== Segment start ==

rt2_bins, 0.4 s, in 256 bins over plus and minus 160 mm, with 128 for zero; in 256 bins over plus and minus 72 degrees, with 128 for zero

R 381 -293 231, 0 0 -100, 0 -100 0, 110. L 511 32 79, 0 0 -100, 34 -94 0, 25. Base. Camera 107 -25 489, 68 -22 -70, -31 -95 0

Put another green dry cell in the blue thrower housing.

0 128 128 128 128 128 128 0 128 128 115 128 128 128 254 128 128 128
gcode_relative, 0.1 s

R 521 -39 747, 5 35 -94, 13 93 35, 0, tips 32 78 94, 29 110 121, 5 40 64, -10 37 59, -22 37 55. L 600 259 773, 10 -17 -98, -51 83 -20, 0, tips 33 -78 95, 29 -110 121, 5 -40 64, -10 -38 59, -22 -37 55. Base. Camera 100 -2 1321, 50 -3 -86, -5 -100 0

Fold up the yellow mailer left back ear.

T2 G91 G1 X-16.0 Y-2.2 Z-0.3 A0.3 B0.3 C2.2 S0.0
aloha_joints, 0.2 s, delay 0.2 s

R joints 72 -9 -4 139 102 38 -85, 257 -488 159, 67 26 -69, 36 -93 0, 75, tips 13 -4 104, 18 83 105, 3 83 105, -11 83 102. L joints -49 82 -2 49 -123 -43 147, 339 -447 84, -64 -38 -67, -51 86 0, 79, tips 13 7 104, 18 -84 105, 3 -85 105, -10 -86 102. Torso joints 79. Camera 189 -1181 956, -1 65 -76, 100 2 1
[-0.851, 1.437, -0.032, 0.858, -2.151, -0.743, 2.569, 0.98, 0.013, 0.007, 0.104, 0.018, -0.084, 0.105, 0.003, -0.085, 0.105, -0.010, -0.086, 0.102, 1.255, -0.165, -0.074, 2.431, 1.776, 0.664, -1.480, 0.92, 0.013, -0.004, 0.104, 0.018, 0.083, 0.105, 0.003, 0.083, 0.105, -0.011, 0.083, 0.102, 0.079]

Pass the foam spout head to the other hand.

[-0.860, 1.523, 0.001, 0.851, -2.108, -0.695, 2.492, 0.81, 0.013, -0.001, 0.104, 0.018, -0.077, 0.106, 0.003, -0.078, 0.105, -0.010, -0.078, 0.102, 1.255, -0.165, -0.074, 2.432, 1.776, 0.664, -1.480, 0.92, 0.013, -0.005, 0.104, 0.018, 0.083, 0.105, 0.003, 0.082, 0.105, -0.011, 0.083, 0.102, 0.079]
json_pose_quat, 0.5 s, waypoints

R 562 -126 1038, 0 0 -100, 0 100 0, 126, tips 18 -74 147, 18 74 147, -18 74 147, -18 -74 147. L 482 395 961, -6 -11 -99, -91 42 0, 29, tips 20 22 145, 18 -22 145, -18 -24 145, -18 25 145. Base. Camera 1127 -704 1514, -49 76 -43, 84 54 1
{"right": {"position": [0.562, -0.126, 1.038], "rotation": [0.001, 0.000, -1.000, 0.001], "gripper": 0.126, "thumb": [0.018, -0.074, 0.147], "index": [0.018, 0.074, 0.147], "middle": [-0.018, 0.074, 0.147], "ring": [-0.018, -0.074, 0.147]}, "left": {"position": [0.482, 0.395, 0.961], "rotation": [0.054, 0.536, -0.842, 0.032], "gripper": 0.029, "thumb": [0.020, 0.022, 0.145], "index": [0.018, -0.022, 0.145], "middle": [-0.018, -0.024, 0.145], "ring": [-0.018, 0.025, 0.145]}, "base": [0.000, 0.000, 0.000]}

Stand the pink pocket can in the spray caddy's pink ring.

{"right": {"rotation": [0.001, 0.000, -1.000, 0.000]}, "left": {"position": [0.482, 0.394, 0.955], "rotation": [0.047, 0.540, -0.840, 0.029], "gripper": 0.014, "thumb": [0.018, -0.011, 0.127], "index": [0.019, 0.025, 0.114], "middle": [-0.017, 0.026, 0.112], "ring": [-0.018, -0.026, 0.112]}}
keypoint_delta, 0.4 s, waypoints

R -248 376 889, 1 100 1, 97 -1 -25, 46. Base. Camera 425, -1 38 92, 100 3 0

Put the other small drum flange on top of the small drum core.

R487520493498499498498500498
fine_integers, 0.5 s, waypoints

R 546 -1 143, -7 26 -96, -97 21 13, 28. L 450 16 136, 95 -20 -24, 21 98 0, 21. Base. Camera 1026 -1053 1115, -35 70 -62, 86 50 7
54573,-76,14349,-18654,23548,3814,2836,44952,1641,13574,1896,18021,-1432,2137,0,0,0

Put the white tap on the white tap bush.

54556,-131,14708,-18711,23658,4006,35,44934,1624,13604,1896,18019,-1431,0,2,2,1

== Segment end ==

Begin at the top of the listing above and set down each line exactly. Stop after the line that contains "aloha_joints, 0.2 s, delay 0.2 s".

rt2_bins, 0.4 s, in 256 bins over plus and minus 160 mm, with 128 for zero; in 256 bins over plus and minus 72 degrees, with 128 for zero

R 381 -293 231, 0 0 -100, 0 -100 0, 110. L 511 32 79, 0 0 -100, 34 -94 0, 25. Base. Camera 107 -25 489, 68 -22 -70, -31 -95 0

Put another green dry cell in the blue thrower housing.

0 128 128 128 128 128 128 0 128 128 115 128 128 128 254 128 128 128
gcode_relative, 0.1 s

R 521 -39 747, 5 35 -94, 13 93 35, 0, tips 32 78 94, 29 110 121, 5 40 64, -10 37 59, -22 37 55. L 600 259 773, 10 -17 -98, -51 83 -20, 0, tips 33 -78 95, 29 -110 121, 5 -40 64, -10 -38 59, -22 -37 55. Base. Camera 100 -2 1321, 50 -3 -86, -5 -100 0

Fold up the yellow mailer left back ear.

T2 G91 G1 X-16.0 Y-2.2 Z-0.3 A0.3 B0.3 C2.2 S0.0
aloha_joints, 0.2 s, delay 0.2 s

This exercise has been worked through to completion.